Quando tudo termina de maneira igualmente intrigante, Laura tem uma brainstorm a respeito da mãe e aí que ela resolve contar aos demais o que aconteceu, e encarrega Peter Rice de varar a madrugada para contar aos irmãos, menos para Clara. Essa questão da segunda parte é essencial para o final do romance que se revela como um estudo dos mecanismos que nos fazem repugnar ser como os pais. Aqui a medula é: Alma, a falecida, cuja a história conhecemos pouco pela boca dos filhos mas dá para ver que ela foi uma mulher forte na década 20, tentando sustentar os filhos. Laura, a protagonista, com suas explosões e personalidade fascinante. E Clara, que é a personagem amis sem-sal até o final do romance em que ela se revela um “monstro” tão assustador como os demais personagens.
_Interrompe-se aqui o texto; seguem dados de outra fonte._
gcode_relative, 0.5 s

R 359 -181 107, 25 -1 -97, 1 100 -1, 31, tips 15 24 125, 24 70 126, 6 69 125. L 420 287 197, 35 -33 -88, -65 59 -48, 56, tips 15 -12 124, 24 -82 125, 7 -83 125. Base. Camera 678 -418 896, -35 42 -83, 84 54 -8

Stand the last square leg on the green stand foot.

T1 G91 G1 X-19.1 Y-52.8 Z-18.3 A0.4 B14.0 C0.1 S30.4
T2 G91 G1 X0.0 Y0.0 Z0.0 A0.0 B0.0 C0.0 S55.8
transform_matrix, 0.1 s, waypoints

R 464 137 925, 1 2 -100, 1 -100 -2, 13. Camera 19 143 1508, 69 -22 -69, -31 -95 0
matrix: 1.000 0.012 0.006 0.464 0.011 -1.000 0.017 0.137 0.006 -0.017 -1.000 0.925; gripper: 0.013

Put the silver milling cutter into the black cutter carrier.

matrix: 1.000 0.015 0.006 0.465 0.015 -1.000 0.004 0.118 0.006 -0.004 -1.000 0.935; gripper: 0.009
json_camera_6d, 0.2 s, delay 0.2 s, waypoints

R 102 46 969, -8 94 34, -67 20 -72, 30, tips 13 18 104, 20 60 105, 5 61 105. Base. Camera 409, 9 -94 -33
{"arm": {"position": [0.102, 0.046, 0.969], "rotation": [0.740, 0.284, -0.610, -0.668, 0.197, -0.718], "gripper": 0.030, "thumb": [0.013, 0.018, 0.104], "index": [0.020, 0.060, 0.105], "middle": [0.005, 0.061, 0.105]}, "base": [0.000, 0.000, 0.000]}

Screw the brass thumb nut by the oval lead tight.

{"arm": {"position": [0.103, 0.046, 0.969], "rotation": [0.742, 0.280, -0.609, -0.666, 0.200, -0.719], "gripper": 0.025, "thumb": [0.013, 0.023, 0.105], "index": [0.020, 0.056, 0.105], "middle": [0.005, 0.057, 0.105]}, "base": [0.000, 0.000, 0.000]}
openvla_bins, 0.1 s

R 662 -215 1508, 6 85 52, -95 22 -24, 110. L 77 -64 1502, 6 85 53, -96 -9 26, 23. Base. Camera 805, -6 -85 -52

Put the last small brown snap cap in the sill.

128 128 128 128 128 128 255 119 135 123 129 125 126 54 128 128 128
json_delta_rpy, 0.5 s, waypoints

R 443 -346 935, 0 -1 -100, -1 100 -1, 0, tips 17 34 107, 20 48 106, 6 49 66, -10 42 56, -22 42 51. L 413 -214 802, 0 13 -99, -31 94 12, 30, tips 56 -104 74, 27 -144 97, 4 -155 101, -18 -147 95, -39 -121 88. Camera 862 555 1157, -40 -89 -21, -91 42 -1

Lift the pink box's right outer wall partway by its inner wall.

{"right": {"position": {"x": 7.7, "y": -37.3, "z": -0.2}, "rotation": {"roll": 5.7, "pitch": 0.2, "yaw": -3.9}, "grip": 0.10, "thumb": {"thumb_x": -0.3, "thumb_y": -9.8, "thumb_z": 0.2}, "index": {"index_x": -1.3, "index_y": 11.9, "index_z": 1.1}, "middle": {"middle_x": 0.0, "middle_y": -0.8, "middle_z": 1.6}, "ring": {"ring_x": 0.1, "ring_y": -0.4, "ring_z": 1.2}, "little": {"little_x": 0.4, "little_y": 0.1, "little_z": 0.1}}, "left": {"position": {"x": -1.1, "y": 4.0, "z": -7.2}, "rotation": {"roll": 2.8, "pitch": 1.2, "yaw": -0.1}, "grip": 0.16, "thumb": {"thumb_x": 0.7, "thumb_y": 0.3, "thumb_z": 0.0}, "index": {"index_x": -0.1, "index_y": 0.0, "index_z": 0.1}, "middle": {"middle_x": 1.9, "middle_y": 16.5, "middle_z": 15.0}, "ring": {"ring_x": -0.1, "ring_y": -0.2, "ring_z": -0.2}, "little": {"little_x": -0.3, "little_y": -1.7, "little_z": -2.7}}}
É um romance fascinante em seu minimalismo. Pois ao contrário da literatura moderna seu atrativo está na construção das personagens e nos diálogos minimamente pensados para delinear as personalidades. Em muitos momentos me lembrou um peça de teatro, ou aqueles filmes em que a ação não sai de um lugar só como o ainda inédito Carnage e esse tema do ódio entre as pessoas, ainda me lembra a célebre peça Entre quatro Paredes, do Sartre . Por essa habilidade de construir narrativas da solidão (aqui a solidão é conjunta) de uma maneira mais clássica e direta, é o grande trunfo que faz Paula Fox ser cada vez mais lida e redescoberta. Vale muito a pena.

Título: Filhos da Viúva, Os
Autor: Paula Fox
Tradução: José Geraldo Couto
Editora: Companhia das Letras, 240 pp

P.S. alias esse livro nasceu para virar um filme estrelado pela Sofia Vergara, pois a descrição de Laura é idêntica a da atriz do modern Family.